Batched Inference vs Streaming: Cost vs Latency
Batching is 5-10x cheaper. Streaming is 5-10x faster. The use cases where each wins, with concrete cost and latency numbers.
When batching wins
Asynchronous workloads. Bulk classification, bulk summarisation, periodic embedding updates. Nobody is waiting; latency tolerance is high.
5-10x cheaper than streaming. The model provider amortises GPU time across the batch.
Implementation: client.messages.batches in the Anthropic SDK or equivalent OpenAI batch endpoint. The async pattern is well-supported.
When streaming wins
Synchronous workloads. Chat, search, real-time triage. Latency is part of the product; long waits feel broken.
Use streaming response (server-sent events). The first token arrives in milliseconds; the full response in seconds.
Implementation: standard streaming API. Most SDKs support it natively.
Cost and latency numbers
Streaming a 4k-token request to a frontier model: $0.05, p95 latency ~3 seconds.

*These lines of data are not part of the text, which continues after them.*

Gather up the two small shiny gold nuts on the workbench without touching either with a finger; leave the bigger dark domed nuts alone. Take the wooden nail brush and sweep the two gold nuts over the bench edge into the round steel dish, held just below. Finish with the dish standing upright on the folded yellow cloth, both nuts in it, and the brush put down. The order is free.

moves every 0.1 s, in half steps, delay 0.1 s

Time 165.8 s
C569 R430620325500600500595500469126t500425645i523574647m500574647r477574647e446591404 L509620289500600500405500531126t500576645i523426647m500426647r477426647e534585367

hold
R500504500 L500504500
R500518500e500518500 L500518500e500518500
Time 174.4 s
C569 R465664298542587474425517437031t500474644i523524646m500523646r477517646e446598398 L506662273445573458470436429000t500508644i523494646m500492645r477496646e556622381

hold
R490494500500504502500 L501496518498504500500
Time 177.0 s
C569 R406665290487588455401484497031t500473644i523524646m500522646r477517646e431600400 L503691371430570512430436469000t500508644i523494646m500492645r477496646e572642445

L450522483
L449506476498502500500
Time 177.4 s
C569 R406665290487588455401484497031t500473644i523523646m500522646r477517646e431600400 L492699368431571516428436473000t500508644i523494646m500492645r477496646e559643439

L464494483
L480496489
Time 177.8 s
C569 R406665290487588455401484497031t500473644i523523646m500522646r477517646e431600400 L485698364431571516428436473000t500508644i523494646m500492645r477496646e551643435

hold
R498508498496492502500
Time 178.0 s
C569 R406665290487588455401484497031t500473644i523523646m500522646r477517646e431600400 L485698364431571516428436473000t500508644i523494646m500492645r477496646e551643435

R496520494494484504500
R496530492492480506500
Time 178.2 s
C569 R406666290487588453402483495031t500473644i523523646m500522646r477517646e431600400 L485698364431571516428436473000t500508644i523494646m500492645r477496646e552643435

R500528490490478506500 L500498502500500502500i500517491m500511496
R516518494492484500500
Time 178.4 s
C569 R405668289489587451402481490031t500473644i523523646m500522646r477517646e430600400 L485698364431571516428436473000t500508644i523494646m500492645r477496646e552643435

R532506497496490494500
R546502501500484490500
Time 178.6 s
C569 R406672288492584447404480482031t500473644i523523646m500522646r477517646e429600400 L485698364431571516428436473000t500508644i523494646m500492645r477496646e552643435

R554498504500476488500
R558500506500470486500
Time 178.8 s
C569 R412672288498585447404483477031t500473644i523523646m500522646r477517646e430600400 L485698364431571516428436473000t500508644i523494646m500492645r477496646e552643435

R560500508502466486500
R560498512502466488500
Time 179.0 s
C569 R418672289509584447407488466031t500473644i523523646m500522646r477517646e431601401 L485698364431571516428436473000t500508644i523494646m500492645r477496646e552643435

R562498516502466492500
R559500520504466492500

Batching the same request: $0.025, latency from minutes to 24 hours depending on batch size.
Pick by user wait tolerance. If users wait, stream. If users do not wait, batch.
Hybrid patterns
Pre-compute via batch overnight; serve via streaming during the day. The model output is cached; users see streaming latency on warmed cache.
Cache hits at the streaming layer mean the batch absorbed the cost; the user pays the streaming latency only.
This pattern is what most production AI products eventually arrive at.